A última greve do WGA, entre 2007 e 2008, custou à economia da Califórnia cerca de US$ 2,1 bilhões (R$ 10,5 bilhões). Isso porque produções foram encerradas e roteiristas, atores e produtores ficaram desempregados, para cortar gastos.
Contexto
Roteiristas de Hollywood alegam que sofreram financeiramente durante boom das plataformas de streaming (Imagem: raindog808/Flickr)
Os produtores estavam preparados para aumentar suas ofertas de salários mais altos, disse a AMPTP. Mas “não estavam dispostos a fazê-lo por causa da magnitude de outras propostas ainda sobre a mesa nas quais o sindicato continua insistindo”.
Os principais pontos de discórdia, segundo a Aliança, eram propostas que “exigiriam que uma empresa contratasse um certo número de escritores para um programa por um período de tempo especificado, seja necessário ou não”.
Já o sindicato alegou que as respostas dos estúdios às suas propostas “foram totalmente insuficientes, dada a crise existencial que os escritores estão enfrentando”. “As empresas quebraram esse negócio. Eles tiraram muito das próprias pessoas, os escritores, que os tornaram ricos”, acrescentou.
Escritores dizem que sofreram financeiramente durante o boom do streaming de TV, em parte devido a temporadas mais curtas e pagamentos menores.
Metade dos roteiristas de séries de TV agora trabalha com salários mínimos, em comparação com um terço na temporada 2013-14, de acordo com as estatísticas do WGA. O pagamento médio para profissionais no nível mais alto de escritor/produtor caiu 4% na última década.
IA entra em cena
WGA quer salvaguardas para que IA não gere roteiros a partir do trabalho anterior de roteiristas (Imagem: Reprodução/Harvard Gazette)

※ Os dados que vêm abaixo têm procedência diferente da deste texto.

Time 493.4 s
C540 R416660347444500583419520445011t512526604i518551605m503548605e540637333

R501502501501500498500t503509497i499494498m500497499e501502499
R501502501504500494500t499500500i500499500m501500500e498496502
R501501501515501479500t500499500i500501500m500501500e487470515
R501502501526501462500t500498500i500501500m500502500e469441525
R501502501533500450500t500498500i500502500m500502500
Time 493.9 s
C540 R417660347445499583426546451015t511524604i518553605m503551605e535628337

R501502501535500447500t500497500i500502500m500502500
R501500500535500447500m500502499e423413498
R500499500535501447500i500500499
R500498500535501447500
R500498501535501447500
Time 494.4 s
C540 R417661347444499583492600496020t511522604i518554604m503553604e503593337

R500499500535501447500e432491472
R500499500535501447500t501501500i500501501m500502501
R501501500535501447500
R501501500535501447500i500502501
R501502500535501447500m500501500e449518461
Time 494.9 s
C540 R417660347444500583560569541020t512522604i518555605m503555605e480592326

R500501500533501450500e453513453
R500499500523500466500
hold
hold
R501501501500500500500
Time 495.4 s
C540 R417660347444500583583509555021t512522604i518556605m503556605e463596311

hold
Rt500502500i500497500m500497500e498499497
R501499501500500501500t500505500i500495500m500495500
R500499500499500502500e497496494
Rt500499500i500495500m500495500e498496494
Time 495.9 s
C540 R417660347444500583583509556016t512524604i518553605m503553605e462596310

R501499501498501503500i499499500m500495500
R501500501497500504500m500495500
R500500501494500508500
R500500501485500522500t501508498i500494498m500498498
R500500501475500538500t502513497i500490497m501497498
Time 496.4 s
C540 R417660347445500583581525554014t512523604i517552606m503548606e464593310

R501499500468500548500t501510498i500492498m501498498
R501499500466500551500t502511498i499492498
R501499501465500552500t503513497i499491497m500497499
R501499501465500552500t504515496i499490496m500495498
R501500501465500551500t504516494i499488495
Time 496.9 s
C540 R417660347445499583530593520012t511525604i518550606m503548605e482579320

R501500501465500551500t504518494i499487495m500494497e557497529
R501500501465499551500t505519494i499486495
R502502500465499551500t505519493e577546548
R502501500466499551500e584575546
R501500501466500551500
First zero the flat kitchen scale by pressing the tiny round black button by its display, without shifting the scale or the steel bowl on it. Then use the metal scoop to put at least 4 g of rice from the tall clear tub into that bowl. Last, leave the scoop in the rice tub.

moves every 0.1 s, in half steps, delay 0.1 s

A IA (inteligência artificial) é outra questão na mesa de negociações. O sindicato quer salvaguardas para impedir que estúdios usem IA para gerar novos scripts a partir do trabalho anterior dos roteiristas. Escritores também querem garantir que não sejam solicitados a reescrever rascunhos de scripts criados pela IA.
Até que conflitos sejam resolvidos, parte da programação da TV será interrompida. Programas noturnos, como “Jimmy Kimmel Live” e “The Tonight Show with Jimmy Fallon“, que usam equipes de roteiristas para escrever piadas, devem interromper imediatamente a produção.
Isso significa que novos episódios não estarão disponíveis durante horários tradicionais da TV ou nos serviços de streaming que os disponibilizam no dia seguinte.
Mais à frente, a greve pode atrasar a temporada de outono estadunidense da TV. Escrever para shows de outono normalmente começa em maio ou junho. Se a paralisação do trabalho se prolongar, redes preencherão cada vez mais suas linhas de programação com reality shows improvisados e reprises.
Uma paralisação prolongada da produção também pode ser prejudicial para as economias locais, principalmente para os trabalhadores que ajudam a apoiar as produções, como motoristas, lavanderias de fantasias, fornecedores, carpinteiros e madeireiros.
A Netflix pode estar isolada de qualquer impacto imediato, por conta do seu foco global e acesso a instalações de produção fora dos EUA.